Linux head-end computer - collect it yourself!
This article focuses on the self-made head-on computer with the hard-to-name WXHMD, created by a Parisian craftsman named Pascal. This is a Gumstix Overo Fire computer-on-module computer mounted on the Vuzix VR920 head-mounted display. The result was a 640x480 stereoscopic image device with audio input and audio output, 3D tilt sensors (3D tilt sensor), 3D magnetic compass, TI OMAP3530 @ 600 MHz processor, Linux OS, WiFi, Bluetooth. Power - 1 amp @ 3.7 volts. Weight - 180 grams.
')
To connect a single-board computer with a head-mounted display, it was necessary to design a small board with power connectors, USB and simple digital-to-analog converters (DACs) for analog video output. DACs are connected to the video output of the computer and create a 12-bit analog signal at the output (4 bits per color component each). Synchronization signals from the LCD-out are sent directly to the corresponding VGA-contacts (VR 920 could work with a signal of 1.8V, although nominally it should be 5V). Everything else is done by software on OMAP. Actually, OMAP cannot generate fully VGA-compatible synchronization signals (perhaps HSYNC pulses are insufficiently long), but the VR920 also works with such "wrong" signals.
Fig.1. Scheme: wxhmd.sch , wxhmd.sch.pdf
The double-sided printed circuit board was designed in gEDA gschem, diluted in gEDA PCB, and etched using Direct Inkjet Resist Printing technology (read more about it here ).
The pinout and footprint of Overo had to be converted to the format gEDA: OVERO.sym , OVERO.fp . These files are derived from specifications published by the Gumstix under the Creative Commons Attribution-ShareAlike2.5 license. Some of the work was done by hand, so it may contain errors.
Fig.2. Layout : wxhmd-2.pcb , wxhmd-2.pcb.pdf
Since the OTG USB port in Overo delivers only 100 mA, the head-mounted display is powered via VSYSTEM instead of USBOTG_VBUS.
Fig.3. Testing performance before embedding boards in the VR920
Starting work on the device, the author assumed that the 13-pin connector inside the VR920 would receive “raw” (USB) and USB VGA signals. But it turned out that the cable splitting into two tails (USB and VGA) contains a small board that processes VGA sync signals.
Fig.4. Board, "hidden" inside the cable
Pascal did not try to figure out whether OMAP could be forced to generate a suitable composite sync signal (apparently, it generates a nonstandard). The author just soldered this board to the computer board. In addition, the author could not find the connector corresponding to the head-mounted display connector (13 contacts with a step of 1 mm). The sacrificed cable solved both these problems.
Fig.5. Final preparations: video synchronization board soldered to computer board
Fig.6. Testing before final assembly
Usb The VR920 USB stack tells the host that it needs 500 mA, so Linux will immediately turn off the headrest. Usually this problem is solved by connecting an external powered USB hub. In our case, this is not the best solution, since the headguard is powered by VSYSTEM, we can make Linux ignore checking the power parameters of the USB device using usb_ignore_power.patch without any threat to the system’s performance.

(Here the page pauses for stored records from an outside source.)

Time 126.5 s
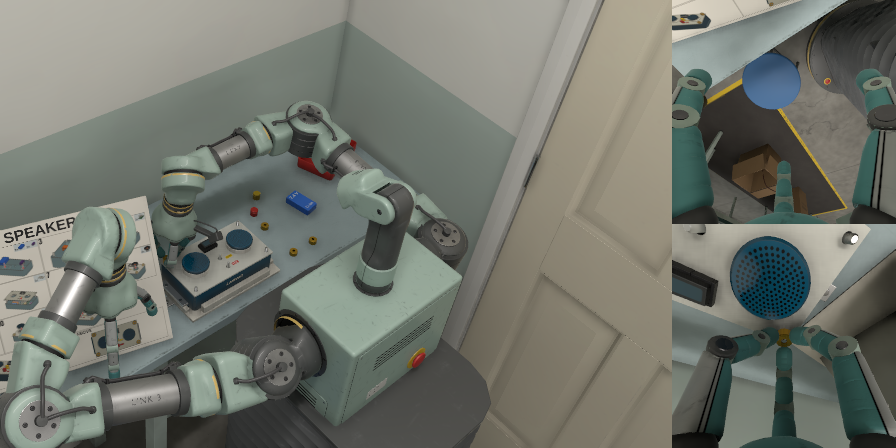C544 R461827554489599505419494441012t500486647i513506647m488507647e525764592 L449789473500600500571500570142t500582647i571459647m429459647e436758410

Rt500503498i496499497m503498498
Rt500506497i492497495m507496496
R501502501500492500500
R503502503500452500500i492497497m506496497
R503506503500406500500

Frame buffer In the u-boot environment, you need to set the Linux framebuffer resolution to be 640x480.
OMAP LCD configuration. These commands configure the OMAP LCD subsystem to generate VGA-like signals:
Hid The most correct way is to interact with the accelerometer (tilt sensors) of the headband via / dev / hidraw. This will require recompiling the Gumstix Linux kernel with CONFIG_HIDRAW = y. Sensor readings can be read in 17-byte chunks containing six 16-bit values ​​(little-endian):
Fig.7. Colored rectangles (on the left - the original image, on the right - in the cap)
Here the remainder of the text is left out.